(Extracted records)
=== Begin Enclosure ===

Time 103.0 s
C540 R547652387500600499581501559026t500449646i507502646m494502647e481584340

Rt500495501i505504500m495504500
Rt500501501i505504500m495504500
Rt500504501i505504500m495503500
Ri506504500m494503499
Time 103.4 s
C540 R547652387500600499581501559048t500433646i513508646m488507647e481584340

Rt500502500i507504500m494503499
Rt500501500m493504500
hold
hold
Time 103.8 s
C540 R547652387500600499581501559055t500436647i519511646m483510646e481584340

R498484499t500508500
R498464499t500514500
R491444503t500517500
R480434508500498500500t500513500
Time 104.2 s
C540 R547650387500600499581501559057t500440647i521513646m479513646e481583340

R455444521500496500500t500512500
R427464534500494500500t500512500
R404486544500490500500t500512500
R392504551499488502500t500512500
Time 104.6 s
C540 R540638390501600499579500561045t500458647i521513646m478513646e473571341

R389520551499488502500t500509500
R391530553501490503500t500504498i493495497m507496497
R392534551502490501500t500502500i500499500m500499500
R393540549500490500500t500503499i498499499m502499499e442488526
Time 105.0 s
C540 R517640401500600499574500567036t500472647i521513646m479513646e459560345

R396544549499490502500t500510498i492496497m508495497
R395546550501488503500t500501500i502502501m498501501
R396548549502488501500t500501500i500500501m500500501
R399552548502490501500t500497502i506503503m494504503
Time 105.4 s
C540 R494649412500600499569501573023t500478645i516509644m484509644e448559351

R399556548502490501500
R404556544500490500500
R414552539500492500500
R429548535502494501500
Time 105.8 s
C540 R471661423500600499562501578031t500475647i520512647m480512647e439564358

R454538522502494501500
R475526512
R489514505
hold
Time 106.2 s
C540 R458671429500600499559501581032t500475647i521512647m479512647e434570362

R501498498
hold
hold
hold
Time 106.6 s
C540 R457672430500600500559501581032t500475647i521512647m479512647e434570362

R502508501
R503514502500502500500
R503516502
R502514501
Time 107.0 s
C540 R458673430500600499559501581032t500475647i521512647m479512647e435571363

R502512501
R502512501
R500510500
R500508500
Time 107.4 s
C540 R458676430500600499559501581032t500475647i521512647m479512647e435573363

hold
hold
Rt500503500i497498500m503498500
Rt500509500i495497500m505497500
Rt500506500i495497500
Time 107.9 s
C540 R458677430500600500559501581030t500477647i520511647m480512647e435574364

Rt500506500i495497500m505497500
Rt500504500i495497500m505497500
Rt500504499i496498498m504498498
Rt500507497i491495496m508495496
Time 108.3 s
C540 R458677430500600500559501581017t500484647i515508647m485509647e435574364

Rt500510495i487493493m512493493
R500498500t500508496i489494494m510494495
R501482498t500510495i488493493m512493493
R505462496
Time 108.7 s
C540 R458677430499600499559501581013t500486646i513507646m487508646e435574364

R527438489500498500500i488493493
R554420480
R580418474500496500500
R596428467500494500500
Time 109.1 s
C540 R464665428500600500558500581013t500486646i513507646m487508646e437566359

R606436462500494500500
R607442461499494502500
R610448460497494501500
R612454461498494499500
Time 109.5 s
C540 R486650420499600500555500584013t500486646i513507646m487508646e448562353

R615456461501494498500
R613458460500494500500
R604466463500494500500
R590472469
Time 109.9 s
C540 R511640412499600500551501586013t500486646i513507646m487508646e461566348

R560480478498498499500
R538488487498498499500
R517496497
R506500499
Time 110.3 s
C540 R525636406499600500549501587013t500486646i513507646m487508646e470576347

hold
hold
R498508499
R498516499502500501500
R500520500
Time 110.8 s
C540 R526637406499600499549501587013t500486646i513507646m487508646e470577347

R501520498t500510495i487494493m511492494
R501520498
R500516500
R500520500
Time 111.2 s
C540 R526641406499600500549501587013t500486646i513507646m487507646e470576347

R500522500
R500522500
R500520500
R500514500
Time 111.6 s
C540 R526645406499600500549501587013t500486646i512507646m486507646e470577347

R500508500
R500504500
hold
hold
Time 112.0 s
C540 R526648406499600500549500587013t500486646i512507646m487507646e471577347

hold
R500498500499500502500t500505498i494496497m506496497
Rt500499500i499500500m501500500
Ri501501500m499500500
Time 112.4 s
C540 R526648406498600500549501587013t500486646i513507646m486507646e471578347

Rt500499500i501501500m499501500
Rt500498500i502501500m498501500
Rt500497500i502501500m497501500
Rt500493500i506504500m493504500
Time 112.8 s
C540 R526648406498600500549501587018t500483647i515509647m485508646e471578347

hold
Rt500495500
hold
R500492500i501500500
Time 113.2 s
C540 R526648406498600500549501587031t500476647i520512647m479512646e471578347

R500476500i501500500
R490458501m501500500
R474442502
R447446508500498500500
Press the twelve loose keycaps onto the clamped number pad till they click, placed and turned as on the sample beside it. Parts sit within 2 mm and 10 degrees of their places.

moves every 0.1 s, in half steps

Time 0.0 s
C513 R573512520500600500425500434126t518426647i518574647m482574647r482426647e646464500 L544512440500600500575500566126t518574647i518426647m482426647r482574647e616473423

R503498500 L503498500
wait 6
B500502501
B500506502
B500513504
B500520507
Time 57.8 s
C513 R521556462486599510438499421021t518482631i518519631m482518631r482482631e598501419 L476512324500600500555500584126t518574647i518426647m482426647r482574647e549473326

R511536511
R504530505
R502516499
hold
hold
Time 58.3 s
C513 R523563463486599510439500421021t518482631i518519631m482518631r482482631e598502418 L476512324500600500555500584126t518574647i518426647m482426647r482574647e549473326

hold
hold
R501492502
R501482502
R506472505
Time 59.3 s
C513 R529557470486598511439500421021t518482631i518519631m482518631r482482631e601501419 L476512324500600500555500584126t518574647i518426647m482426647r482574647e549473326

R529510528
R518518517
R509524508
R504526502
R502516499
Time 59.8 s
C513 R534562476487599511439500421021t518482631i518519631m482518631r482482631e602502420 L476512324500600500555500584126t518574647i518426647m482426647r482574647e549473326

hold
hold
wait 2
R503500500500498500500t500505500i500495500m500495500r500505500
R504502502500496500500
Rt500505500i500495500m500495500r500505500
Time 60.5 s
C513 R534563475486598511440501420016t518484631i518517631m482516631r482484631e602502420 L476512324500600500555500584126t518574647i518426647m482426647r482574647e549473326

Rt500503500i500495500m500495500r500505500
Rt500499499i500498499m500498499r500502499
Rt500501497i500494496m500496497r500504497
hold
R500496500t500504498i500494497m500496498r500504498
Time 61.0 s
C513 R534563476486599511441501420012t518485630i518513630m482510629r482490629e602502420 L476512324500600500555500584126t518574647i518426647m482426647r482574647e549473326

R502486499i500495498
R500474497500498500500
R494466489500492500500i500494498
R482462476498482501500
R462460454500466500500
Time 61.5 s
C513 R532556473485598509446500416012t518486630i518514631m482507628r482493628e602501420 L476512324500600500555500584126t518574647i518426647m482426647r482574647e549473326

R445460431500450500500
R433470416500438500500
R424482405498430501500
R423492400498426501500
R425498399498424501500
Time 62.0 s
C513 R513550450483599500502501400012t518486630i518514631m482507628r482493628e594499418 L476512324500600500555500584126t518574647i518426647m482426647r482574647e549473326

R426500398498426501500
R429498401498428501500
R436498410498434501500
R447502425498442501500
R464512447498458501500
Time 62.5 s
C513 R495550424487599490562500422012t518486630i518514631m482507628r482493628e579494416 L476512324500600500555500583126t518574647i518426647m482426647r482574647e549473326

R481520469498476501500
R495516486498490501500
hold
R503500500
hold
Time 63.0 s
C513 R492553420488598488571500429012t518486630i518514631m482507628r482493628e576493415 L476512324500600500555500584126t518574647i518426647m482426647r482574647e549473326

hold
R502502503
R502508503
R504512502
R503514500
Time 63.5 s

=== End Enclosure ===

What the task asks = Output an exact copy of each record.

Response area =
Time 103.0 s
C540 R547652387500600499581501559026t500449646i507502646m494502647e481584340

Rt500495501i505504500m495504500
Rt500501501i505504500m495504500
Rt500504501i505504500m495503500
Ri506504500m494503499
Time 103.4 s
C540 R547652387500600499581501559048t500433646i513508646m488507647e481584340

Rt500502500i507504500m494503499
Rt500501500m493504500
hold
hold
Time 103.8 s
C540 R547652387500600499581501559055t500436647i519511646m483510646e481584340

R498484499t500508500
R498464499t500514500
R491444503t500517500
R480434508500498500500t500513500
Time 104.2 s
C540 R547650387500600499581501559057t500440647i521513646m479513646e481583340

R455444521500496500500t500512500
R427464534500494500500t500512500
R404486544500490500500t500512500
R392504551499488502500t500512500
Time 104.6 s
C540 R540638390501600499579500561045t500458647i521513646m478513646e473571341

R389520551499488502500t500509500
R391530553501490503500t500504498i493495497m507496497
R392534551502490501500t500502500i500499500m500499500
R393540549500490500500t500503499i498499499m502499499e442488526
Time 105.0 s
C540 R517640401500600499574500567036t500472647i521513646m479513646e459560345

R396544549499490502500t500510498i492496497m508495497
R395546550501488503500t500501500i502502501m498501501
R396548549502488501500t500501500i500500501m500500501
R399552548502490501500t500497502i506503503m494504503
Time 105.4 s
C540 R494649412500600499569501573023t500478645i516509644m484509644e448559351

R399556548502490501500
R404556544500490500500
R414552539500492500500
R429548535502494501500
Time 105.8 s
C540 R471661423500600499562501578031t500475647i520512647m480512647e439564358

R454538522502494501500
R475526512
R489514505
hold
Time 106.2 s
C540 R458671429500600499559501581032t500475647i521512647m479512647e434570362

R501498498
hold
hold
hold
Time 106.6 s
C540 R457672430500600500559501581032t500475647i521512647m479512647e434570362

R502508501
R503514502500502500500
R503516502
R502514501
Time 107.0 s
C540 R458673430500600499559501581032t500475647i521512647m479512647e435571363

R502512501
R502512501
R500510500
R500508500
Time 107.4 s
C540 R458676430500600499559501581032t500475647i521512647m479512647e435573363

hold
hold
Rt500503500i497498500m503498500
Rt500509500i495497500m505497500
Rt500506500i495497500
Time 107.9 s
C540 R458677430500600500559501581030t500477647i520511647m480512647e435574364

Rt500506500i495497500m505497500
Rt500504500i495497500m505497500
Rt500504499i496498498m504498498
Rt500507497i491495496m508495496
Time 108.3 s
C540 R458677430500600500559501581017t500484647i515508647m485509647e435574364

Rt500510495i487493493m512493493
R500498500t500508496i489494494m510494495
R501482498t500510495i488493493m512493493
R505462496
Time 108.7 s
C540 R458677430499600499559501581013t500486646i513507646m487508646e435574364

R527438489500498500500i488493493
R554420480
R580418474500496500500
R596428467500494500500
Time 109.1 s
C540 R464665428500600500558500581013t500486646i513507646m487508646e437566359

R606436462500494500500
R607442461499494502500
R610448460497494501500
R612454461498494499500
Time 109.5 s
C540 R486650420499600500555500584013t500486646i513507646m487508646e448562353

R615456461501494498500
R613458460500494500500
R604466463500494500500
R590472469
Time 109.9 s
C540 R511640412499600500551501586013t500486646i513507646m487508646e461566348

R560480478498498499500
R538488487498498499500
R517496497
R506500499
Time 110.3 s
C540 R525636406499600500549501587013t500486646i513507646m487508646e470576347

hold
hold
R498508499
R498516499502500501500
R500520500
Time 110.8 s
C540 R526637406499600499549501587013t500486646i513507646m487508646e470577347

R501520498t500510495i487494493m511492494
R501520498
R500516500
R500520500
Time 111.2 s
C540 R526641406499600500549501587013t500486646i513507646m487507646e470576347

R500522500
R500522500
R500520500
R500514500
Time 111.6 s
C540 R526645406499600500549501587013t500486646i512507646m486507646e470577347

R500508500
R500504500
hold
hold
Time 112.0 s
C540 R526648406499600500549500587013t500486646i512507646m487507646e471577347

hold
R500498500499500502500t500505498i494496497m506496497
Rt500499500i499500500m501500500
Ri501501500m499500500
Time 112.4 s
C540 R526648406498600500549501587013t500486646i513507646m486507646e471578347

Rt500499500i501501500m499501500
Rt500498500i502501500m498501500
Rt500497500i502501500m497501500
Rt500493500i506504500m493504500
Time 112.8 s
C540 R526648406498600500549501587018t500483647i515509647m485508646e471578347

hold
Rt500495500
hold
R500492500i501500500
Time 113.2 s
C540 R526648406498600500549501587031t500476647i520512647m479512646e471578347

R500476500i501500500
R490458501m501500500
R474442502
R447446508500498500500
Press the twelve loose keycaps onto the clamped number pad till they click, placed and turned as on the sample beside it. Parts sit within 2 mm and 10 degrees of their places.

moves every 0.1 s, in half steps

Time 0.0 s
C513 R573512520500600500425500434126t518426647i518574647m482574647r482426647e646464500 L544512440500600500575500566126t518574647i518426647m482426647r482574647e616473423

R503498500 L503498500
wait 6
B500502501
B500506502
B500513504
B500520507
Time 57.8 s
C513 R521556462486599510438499421021t518482631i518519631m482518631r482482631e598501419 L476512324500600500555500584126t518574647i518426647m482426647r482574647e549473326

R511536511
R504530505
R502516499
hold
hold
Time 58.3 s
C513 R523563463486599510439500421021t518482631i518519631m482518631r482482631e598502418 L476512324500600500555500584126t518574647i518426647m482426647r482574647e549473326

hold
hold
R501492502
R501482502
R506472505
Time 59.3 s
C513 R529557470486598511439500421021t518482631i518519631m482518631r482482631e601501419 L476512324500600500555500584126t518574647i518426647m482426647r482574647e549473326

R529510528
R518518517
R509524508
R504526502
R502516499
Time 59.8 s
C513 R534562476487599511439500421021t518482631i518519631m482518631r482482631e602502420 L476512324500600500555500584126t518574647i518426647m482426647r482574647e549473326

hold
hold
wait 2
R503500500500498500500t500505500i500495500m500495500r500505500
R504502502500496500500
Rt500505500i500495500m500495500r500505500
Time 60.5 s
C513 R534563475486598511440501420016t518484631i518517631m482516631r482484631e602502420 L476512324500600500555500584126t518574647i518426647m482426647r482574647e549473326

Rt500503500i500495500m500495500r500505500
Rt500499499i500498499m500498499r500502499
Rt500501497i500494496m500496497r500504497
hold
R500496500t500504498i500494497m500496498r500504498
Time 61.0 s
C513 R534563476486599511441501420012t518485630i518513630m482510629r482490629e602502420 L476512324500600500555500584126t518574647i518426647m482426647r482574647e549473326

R502486499i500495498
R500474497500498500500
R494466489500492500500i500494498
R482462476498482501500
R462460454500466500500
Time 61.5 s
C513 R532556473485598509446500416012t518486630i518514631m482507628r482493628e602501420 L476512324500600500555500584126t518574647i518426647m482426647r482574647e549473326

R445460431500450500500
R433470416500438500500
R424482405498430501500
R423492400498426501500
R425498399498424501500
Time 62.0 s
C513 R513550450483599500502501400012t518486630i518514631m482507628r482493628e594499418 L476512324500600500555500584126t518574647i518426647m482426647r482574647e549473326

R426500398498426501500
R429498401498428501500
R436498410498434501500
R447502425498442501500
R464512447498458501500
Time 62.5 s
C513 R495550424487599490562500422012t518486630i518514631m482507628r482493628e579494416 L476512324500600500555500583126t518574647i518426647m482426647r482574647e549473326

R481520469498476501500
R495516486498490501500
hold
R503500500
hold
Time 63.0 s
C513 R492553420488598488571500429012t518486630i518514631m482507628r482493628e576493415 L476512324500600500555500584126t518574647i518426647m482426647r482574647e549473326

hold
R502502503
R502508503
R504512502
R503514500
Time 63.5 s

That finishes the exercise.